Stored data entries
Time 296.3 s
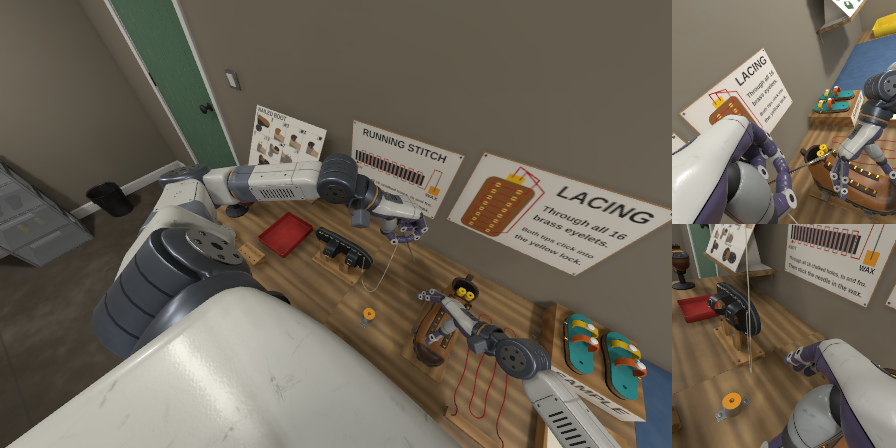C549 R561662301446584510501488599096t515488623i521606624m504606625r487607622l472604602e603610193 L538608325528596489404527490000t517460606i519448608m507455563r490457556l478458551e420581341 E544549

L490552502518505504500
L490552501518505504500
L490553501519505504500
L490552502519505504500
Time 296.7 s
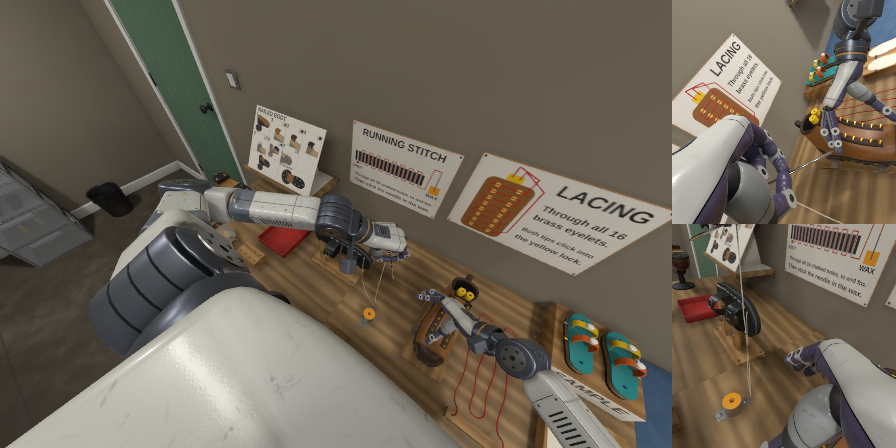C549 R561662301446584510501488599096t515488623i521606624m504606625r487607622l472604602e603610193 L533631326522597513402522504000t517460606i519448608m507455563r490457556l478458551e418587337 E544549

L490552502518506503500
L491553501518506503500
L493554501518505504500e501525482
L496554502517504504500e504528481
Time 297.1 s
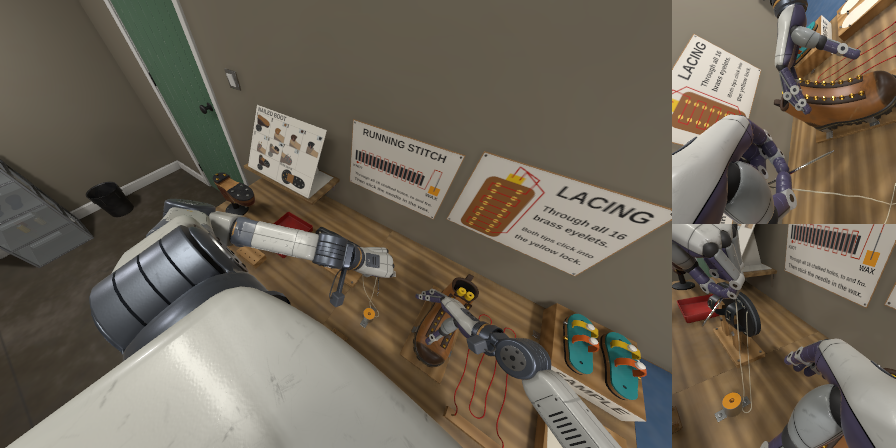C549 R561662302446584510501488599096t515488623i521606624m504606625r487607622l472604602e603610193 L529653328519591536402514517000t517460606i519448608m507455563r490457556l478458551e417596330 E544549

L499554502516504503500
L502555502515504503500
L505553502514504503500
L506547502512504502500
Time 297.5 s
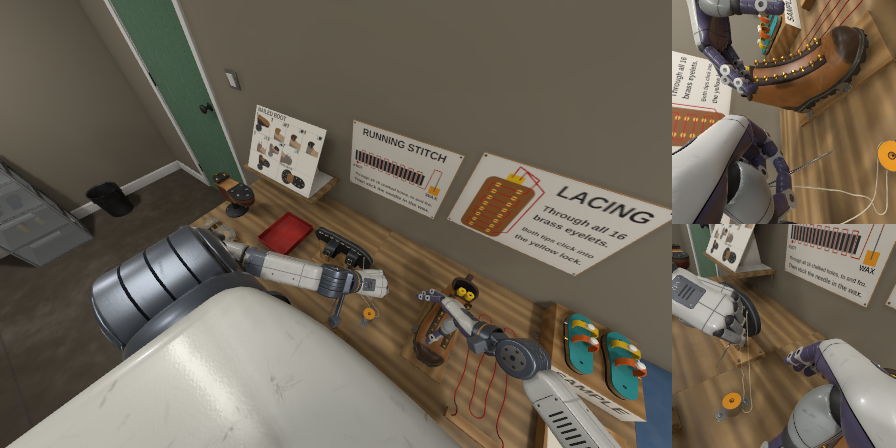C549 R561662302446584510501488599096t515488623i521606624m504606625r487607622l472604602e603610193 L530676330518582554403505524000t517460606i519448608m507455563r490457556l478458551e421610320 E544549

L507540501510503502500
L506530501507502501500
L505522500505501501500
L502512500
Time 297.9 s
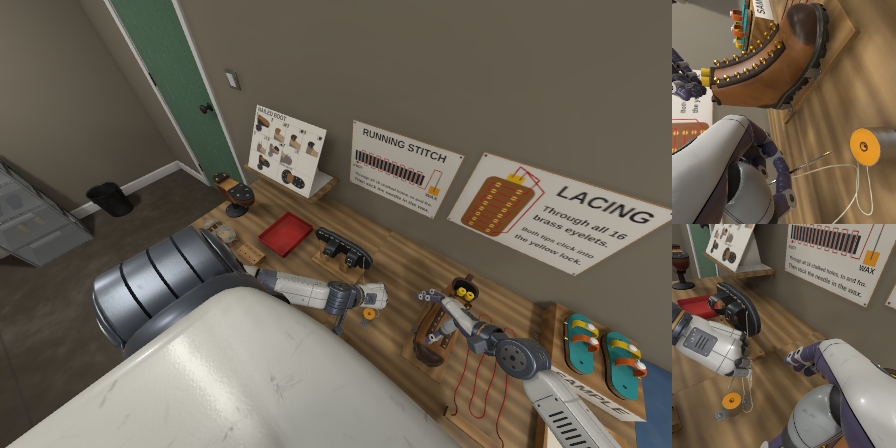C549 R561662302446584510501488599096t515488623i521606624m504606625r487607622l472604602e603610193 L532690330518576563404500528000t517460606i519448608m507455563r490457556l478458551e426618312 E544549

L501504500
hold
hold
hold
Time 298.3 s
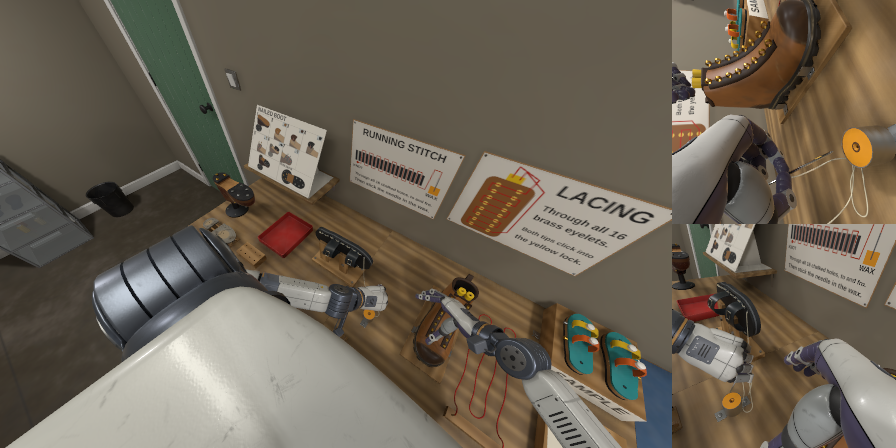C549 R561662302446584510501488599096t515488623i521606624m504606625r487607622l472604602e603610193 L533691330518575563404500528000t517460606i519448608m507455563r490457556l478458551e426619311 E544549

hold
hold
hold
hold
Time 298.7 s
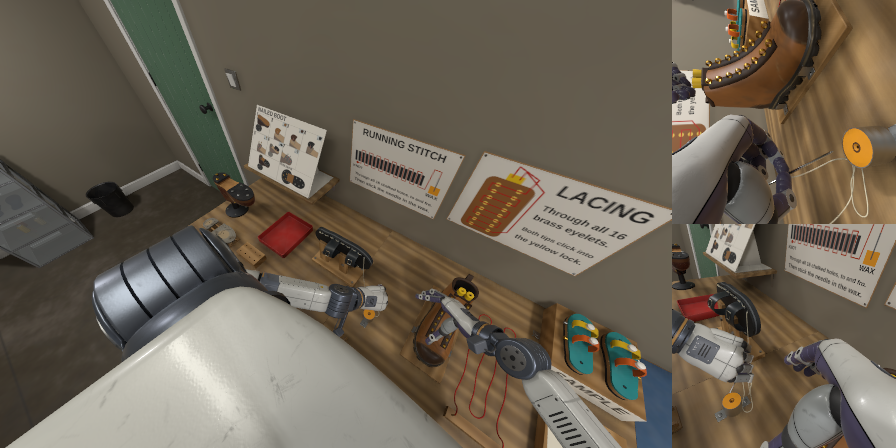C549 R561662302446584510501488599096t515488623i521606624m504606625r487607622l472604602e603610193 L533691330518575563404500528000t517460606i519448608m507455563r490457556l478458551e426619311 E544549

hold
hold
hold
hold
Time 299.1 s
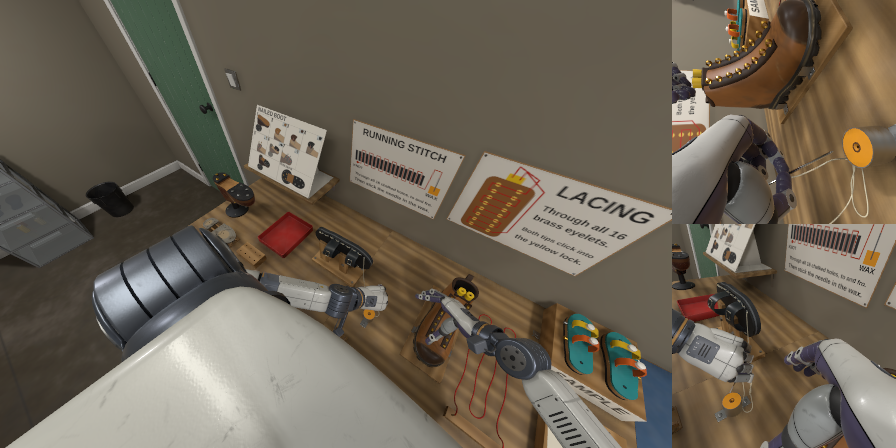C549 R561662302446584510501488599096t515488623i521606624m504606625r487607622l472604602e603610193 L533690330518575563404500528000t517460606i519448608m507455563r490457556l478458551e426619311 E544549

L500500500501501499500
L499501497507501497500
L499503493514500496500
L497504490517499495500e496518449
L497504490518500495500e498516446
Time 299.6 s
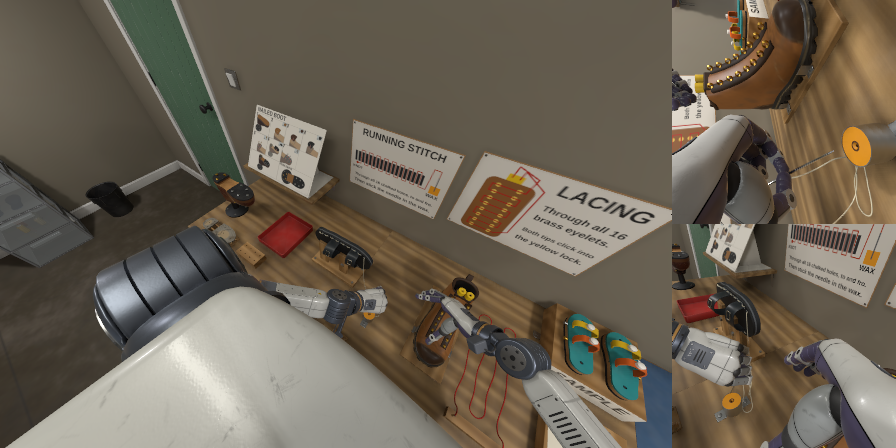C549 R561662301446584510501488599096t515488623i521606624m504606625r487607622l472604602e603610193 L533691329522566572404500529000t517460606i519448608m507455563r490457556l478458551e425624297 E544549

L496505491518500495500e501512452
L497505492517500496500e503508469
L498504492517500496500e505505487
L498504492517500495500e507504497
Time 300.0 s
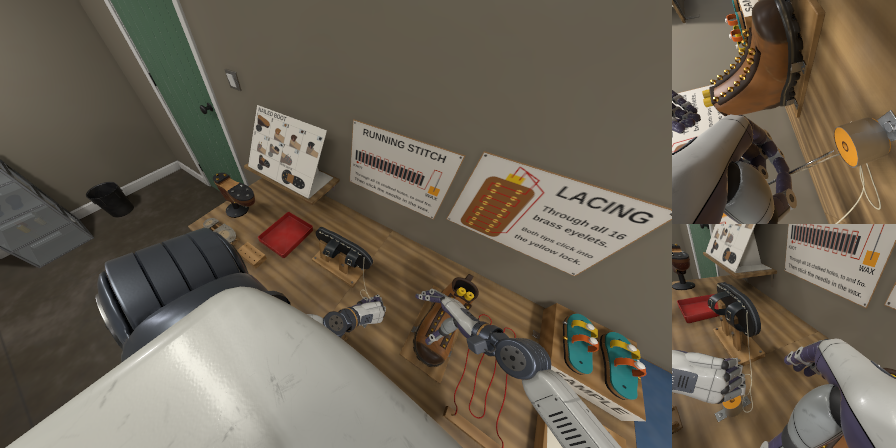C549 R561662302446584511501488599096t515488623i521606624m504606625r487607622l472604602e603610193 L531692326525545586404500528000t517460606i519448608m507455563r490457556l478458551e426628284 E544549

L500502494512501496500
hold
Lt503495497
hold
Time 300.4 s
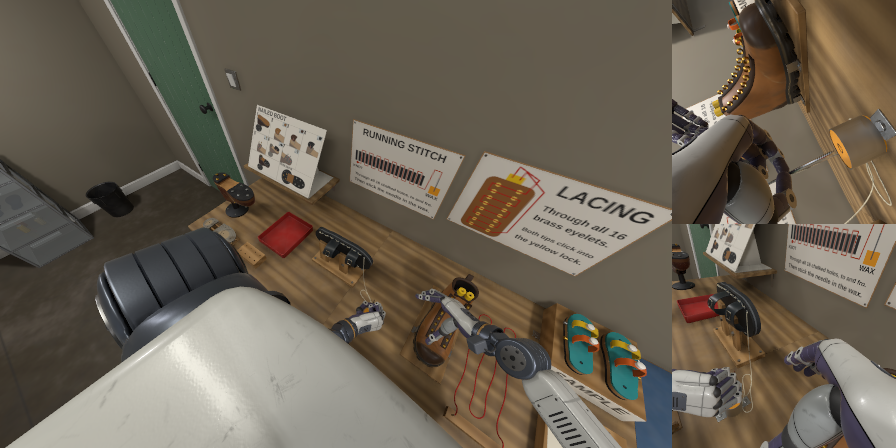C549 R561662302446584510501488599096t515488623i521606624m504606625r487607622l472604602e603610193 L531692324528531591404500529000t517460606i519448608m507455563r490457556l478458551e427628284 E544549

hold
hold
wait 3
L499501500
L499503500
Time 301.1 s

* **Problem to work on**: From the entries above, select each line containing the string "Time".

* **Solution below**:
Time 296.3 s
Time 296.7 s
Time 297.1 s
Time 297.5 s
Time 297.9 s
Time 298.3 s
Time 298.7 s
Time 299.1 s
Time 299.6 s
Time 300.0 s
Time 300.4 s
Time 301.1 s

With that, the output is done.